Project Description

AI-Driven Enzyme Engineering for PFAS Degradation Using Protein LLM, Expression Classifier, and Cell-Free Expression

Home Image

PFAS, or "forever chemicals," are toxic compounds linked to cancers, infertility, and vaccine resistance at concentrations below 1 ppt.

Current methods to degrade PFAS are costly and could result in a highly toxic byproduct. Our high school iGEM team is using AI to design enzymes that will destroy PFAS chemicals. We are employing AI to design enzymes that break down PFAS through a four-step process:

1. Using protein large language models (pLLMs) and an enzyme classifier to generate novel PFAS-degrading enzymes.

2. Computationally validating the predicted catalytic activity of these enzymes against PFAS.

3. Assessing the expressibility of the enzymes in a cell-free system to ensure feasibility for lab testing.

4. Sending successfully expressed enzymes to a specialized lab to confirm PFAS degradation activity, and as input for an expression classifier.

By combining AI-driven protein design with experimental validation, our approach seeks to provide an efficient and cost-effective solution to combat the environmental and health risks posed by PFAS.


FourStepPlan

Our Four Step Plan

Our enzyme generation pipeline contains four interconnected steps or modules. The first step is where we use a protein large language model or pLLM to generate novel PFAS degrading enzymes. Next we computationally validate that our enzyme has activity with PFAS. The third step is where we plan to utilize an expression classifier that predicts if sequences coming from the second step are expressible in a cell free expression system called TXTL. Enzymes predicted to be expressible in TXTL are then sent to the wet lab team to be expressed in TXTL. Whether the enzyme is successfully expressed or not is experimentally identified to ensure enzyme yield and strengthen future expression predictions. Then lastly, we will send our enzymes to a separate lab to test them on a PFAS substrate. Our module’s interactions and feedback allow us to tailor our process towards an optimal system for creating novel PFAS-degrading enzymes.

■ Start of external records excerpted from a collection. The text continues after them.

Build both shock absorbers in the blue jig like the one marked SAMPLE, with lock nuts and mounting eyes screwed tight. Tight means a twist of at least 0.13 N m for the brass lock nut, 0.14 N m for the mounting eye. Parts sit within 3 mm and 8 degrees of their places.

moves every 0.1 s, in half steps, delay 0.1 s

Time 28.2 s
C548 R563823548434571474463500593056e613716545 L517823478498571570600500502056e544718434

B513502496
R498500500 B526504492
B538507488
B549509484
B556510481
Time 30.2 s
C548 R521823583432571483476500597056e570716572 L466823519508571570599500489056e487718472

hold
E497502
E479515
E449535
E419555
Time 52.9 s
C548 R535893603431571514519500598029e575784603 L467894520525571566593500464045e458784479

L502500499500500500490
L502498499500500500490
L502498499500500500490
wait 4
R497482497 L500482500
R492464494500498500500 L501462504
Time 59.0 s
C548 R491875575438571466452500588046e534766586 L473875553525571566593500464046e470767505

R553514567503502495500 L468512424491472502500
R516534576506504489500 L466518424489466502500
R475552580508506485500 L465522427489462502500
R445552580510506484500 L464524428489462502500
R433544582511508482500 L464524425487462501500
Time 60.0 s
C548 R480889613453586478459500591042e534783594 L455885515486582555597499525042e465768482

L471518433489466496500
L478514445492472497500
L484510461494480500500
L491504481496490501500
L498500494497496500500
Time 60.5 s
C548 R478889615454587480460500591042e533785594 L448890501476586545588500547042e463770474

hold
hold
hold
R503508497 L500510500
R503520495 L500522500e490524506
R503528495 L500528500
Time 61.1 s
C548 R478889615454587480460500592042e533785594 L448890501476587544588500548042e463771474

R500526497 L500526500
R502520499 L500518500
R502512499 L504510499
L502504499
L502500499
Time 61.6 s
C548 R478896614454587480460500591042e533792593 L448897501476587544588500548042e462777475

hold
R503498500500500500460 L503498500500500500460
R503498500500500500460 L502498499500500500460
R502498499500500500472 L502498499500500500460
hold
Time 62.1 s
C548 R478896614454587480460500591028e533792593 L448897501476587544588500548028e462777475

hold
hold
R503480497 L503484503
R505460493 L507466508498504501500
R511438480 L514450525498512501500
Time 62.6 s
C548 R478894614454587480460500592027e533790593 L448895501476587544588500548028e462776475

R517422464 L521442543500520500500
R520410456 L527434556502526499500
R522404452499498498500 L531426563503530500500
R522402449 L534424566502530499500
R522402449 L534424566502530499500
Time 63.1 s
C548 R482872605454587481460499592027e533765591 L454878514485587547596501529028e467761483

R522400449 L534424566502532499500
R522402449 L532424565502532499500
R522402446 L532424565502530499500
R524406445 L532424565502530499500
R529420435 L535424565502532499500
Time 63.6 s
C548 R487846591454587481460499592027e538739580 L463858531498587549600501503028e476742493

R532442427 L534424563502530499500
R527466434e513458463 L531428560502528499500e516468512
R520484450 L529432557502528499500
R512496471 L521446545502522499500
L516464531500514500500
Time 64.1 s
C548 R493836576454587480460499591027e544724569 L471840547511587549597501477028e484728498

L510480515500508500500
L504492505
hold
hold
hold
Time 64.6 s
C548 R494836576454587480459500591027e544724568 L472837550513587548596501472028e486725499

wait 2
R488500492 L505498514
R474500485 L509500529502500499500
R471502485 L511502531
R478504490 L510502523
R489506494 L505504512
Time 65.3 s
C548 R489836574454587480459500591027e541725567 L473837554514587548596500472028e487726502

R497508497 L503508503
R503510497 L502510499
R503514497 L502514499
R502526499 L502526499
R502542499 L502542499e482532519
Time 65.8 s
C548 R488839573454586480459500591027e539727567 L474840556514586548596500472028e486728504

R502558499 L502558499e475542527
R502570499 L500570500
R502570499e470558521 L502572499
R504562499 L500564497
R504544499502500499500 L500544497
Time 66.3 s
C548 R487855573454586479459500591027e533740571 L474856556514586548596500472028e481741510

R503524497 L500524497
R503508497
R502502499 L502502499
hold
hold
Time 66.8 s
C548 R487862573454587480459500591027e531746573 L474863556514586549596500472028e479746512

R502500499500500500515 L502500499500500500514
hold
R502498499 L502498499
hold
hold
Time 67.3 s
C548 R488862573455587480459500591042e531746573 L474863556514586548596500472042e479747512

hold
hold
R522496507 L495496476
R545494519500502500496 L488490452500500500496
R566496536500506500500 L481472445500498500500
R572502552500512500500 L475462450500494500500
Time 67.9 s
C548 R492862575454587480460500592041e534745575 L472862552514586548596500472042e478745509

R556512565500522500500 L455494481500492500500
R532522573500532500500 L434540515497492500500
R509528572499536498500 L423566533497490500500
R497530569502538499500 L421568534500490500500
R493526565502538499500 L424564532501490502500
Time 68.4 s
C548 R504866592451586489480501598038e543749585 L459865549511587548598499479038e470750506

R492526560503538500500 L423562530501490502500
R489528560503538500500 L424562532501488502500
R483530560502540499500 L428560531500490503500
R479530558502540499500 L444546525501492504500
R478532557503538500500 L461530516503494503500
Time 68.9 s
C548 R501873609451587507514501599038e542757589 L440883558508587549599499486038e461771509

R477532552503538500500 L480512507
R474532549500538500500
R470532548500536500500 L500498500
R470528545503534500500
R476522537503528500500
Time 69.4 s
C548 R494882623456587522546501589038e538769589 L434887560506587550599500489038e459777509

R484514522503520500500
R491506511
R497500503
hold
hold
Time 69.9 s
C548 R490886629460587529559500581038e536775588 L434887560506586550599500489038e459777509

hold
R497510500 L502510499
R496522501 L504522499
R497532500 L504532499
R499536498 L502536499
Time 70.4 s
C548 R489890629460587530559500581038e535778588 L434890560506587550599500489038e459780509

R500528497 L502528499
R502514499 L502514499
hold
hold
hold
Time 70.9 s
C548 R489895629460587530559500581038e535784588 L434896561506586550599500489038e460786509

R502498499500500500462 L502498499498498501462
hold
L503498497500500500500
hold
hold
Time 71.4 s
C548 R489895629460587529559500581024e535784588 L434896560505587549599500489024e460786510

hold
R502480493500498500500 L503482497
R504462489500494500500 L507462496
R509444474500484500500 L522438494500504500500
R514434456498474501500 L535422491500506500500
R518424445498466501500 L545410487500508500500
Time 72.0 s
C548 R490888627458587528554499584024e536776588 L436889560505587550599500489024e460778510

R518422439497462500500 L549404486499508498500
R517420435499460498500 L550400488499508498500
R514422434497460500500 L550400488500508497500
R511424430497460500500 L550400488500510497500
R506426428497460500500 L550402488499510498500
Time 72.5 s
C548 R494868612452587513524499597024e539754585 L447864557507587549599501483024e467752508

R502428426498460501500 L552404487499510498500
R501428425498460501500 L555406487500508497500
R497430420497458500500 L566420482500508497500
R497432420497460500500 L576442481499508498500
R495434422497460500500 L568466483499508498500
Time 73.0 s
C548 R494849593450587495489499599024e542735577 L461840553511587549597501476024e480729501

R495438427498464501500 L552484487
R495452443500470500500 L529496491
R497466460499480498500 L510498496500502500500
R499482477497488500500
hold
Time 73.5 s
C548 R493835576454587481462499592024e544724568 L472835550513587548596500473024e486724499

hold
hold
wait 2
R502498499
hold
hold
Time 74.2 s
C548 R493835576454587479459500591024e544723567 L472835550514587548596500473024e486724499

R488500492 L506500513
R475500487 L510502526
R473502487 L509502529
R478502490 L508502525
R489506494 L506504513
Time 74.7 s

See below for a more in depth explanation of our process.


First Step

In the first step, we begin by fine-tuning protein large language models (pLLM). Fine-tuning is when a model is given existing data that it is trained off of so that it produces a specific output. For a protein LLM or pLLM we are using natural enzyme candidate sequences predicted to have PFAS degrading capabilities as out training data. This will allow for the model to generate PFAS degradation enzymes since that is what we are feeding into the model.

Quick Explanation - Protein Large Langauge Model(s) (PLLM)

We use three pLLMs for novel enzyme generation: ZymCTRL, ProtGPT2, and ESM2. After fine-tuning, the pLLM will be biased toward the protein structures within the training data. This means that its output should retain specific key catalytic and structural motifs necessary for PFAS degradation while still having novel aspects. Any sequences generated at this step with erroneous amino acids are filtered out, and sequences with a folded structure dissimilar to natural proteins are also filtered out.

Second Step

In the second step, vetted generated sequences (gen-seqs) are put through a computational process that gauges their predicted catalytic activity with PFAS. If a sequence is predicted not to have activity with PFAS, we will alter our training data and other aspects of the protein generation procedure. This creates a feedback loop within the system that selects sequences that are more likely to degrade PFAS.

Third Step

Sequences predicted to have activity with PFAS move on to the third step, where their expressibility in a cell-free expression system (TXTL) is predicted computationally. Sequences predicted to not be expressible in TXTL influence our initial generation run so that we are not only selecting for sequences that have activity with PFAS but that are also expressible. Sequences predicted to be expressible are then expressed in TXTL in the lab. The results of this in-lab expression experiment will allow us to make more informed computational predictions for future generation runs.

Fourth Step

In the fourth step, successfully expressed enzymes will be sent to a professional lab that can handle PFAS. The lab’s team of experts will use our enzymes in a PFAS degradation assay to validate their catalytic activity. If degradation is not observed, we will alter our generation procedure and our prediction mechanisms.

And Finally...

If degradation is observed, we will have effectively reached our goal of creating a novel PFAS-degrading enzyme!